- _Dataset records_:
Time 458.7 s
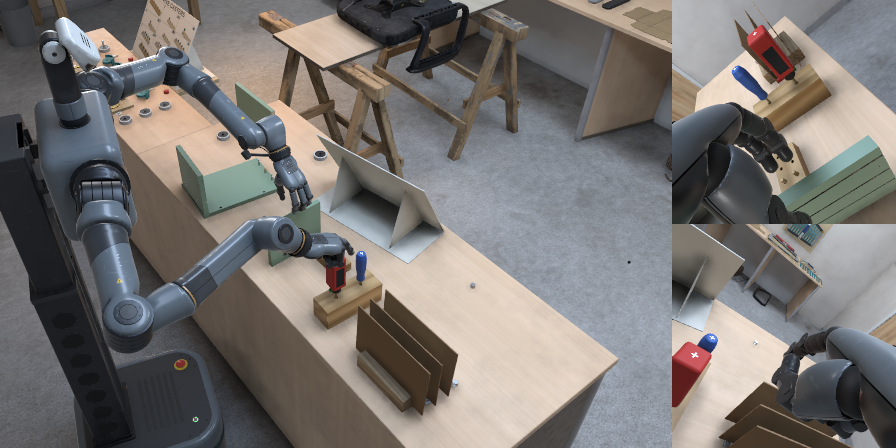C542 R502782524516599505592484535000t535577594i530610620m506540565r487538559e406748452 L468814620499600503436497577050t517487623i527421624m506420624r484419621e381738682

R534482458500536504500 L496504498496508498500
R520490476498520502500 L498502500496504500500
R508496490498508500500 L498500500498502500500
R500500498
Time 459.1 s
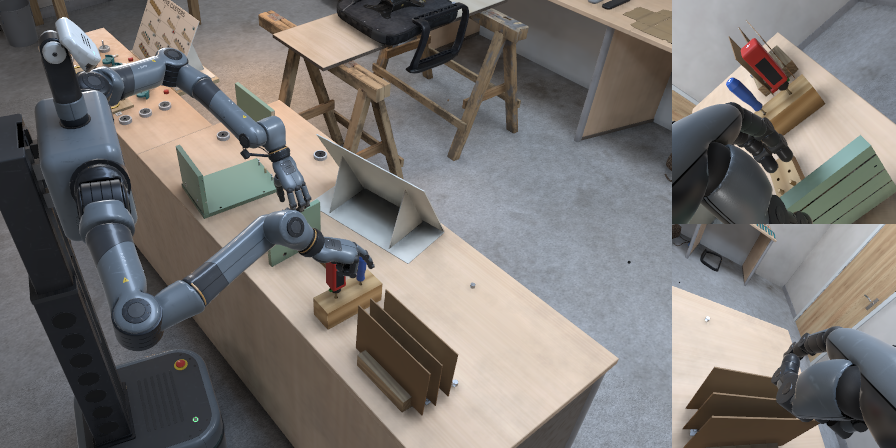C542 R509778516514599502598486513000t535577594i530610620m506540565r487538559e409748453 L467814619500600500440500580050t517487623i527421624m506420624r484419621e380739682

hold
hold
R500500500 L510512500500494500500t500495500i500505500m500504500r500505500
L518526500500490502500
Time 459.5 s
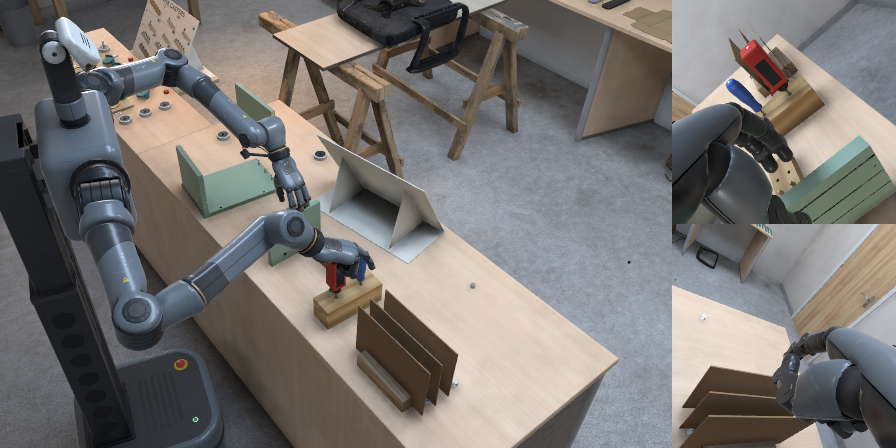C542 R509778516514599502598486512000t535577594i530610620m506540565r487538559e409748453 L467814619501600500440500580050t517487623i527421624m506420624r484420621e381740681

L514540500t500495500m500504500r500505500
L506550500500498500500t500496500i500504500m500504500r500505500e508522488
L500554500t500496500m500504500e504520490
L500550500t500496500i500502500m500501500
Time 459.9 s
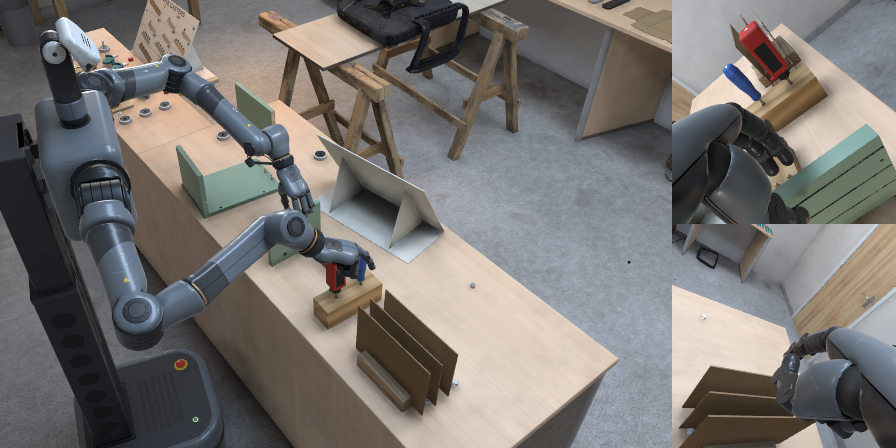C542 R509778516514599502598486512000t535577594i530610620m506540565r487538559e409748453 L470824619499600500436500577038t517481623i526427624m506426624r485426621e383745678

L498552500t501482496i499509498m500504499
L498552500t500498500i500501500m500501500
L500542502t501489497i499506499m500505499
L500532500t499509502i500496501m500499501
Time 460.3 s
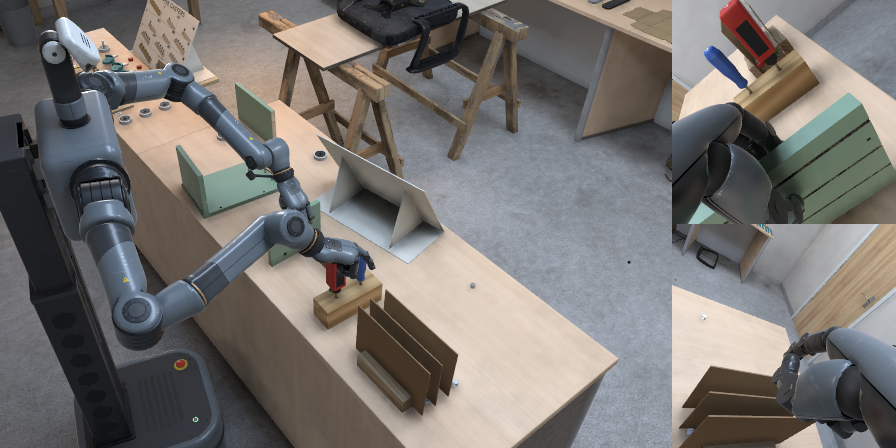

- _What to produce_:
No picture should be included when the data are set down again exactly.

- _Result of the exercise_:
Time 458.7 s
C542 R502782524516599505592484535000t535577594i530610620m506540565r487538559e406748452 L468814620499600503436497577050t517487623i527421624m506420624r484419621e381738682

R534482458500536504500 L496504498496508498500
R520490476498520502500 L498502500496504500500
R508496490498508500500 L498500500498502500500
R500500498
Time 459.1 s
C542 R509778516514599502598486513000t535577594i530610620m506540565r487538559e409748453 L467814619500600500440500580050t517487623i527421624m506420624r484419621e380739682

hold
hold
R500500500 L510512500500494500500t500495500i500505500m500504500r500505500
L518526500500490502500
Time 459.5 s
C542 R509778516514599502598486512000t535577594i530610620m506540565r487538559e409748453 L467814619501600500440500580050t517487623i527421624m506420624r484420621e381740681

L514540500t500495500m500504500r500505500
L506550500500498500500t500496500i500504500m500504500r500505500e508522488
L500554500t500496500m500504500e504520490
L500550500t500496500i500502500m500501500
Time 459.9 s
C542 R509778516514599502598486512000t535577594i530610620m506540565r487538559e409748453 L470824619499600500436500577038t517481623i526427624m506426624r485426621e383745678

L498552500t501482496i499509498m500504499
L498552500t500498500i500501500m500501500
L500542502t501489497i499506499m500505499
L500532500t499509502i500496501m500499501
Time 460.3 s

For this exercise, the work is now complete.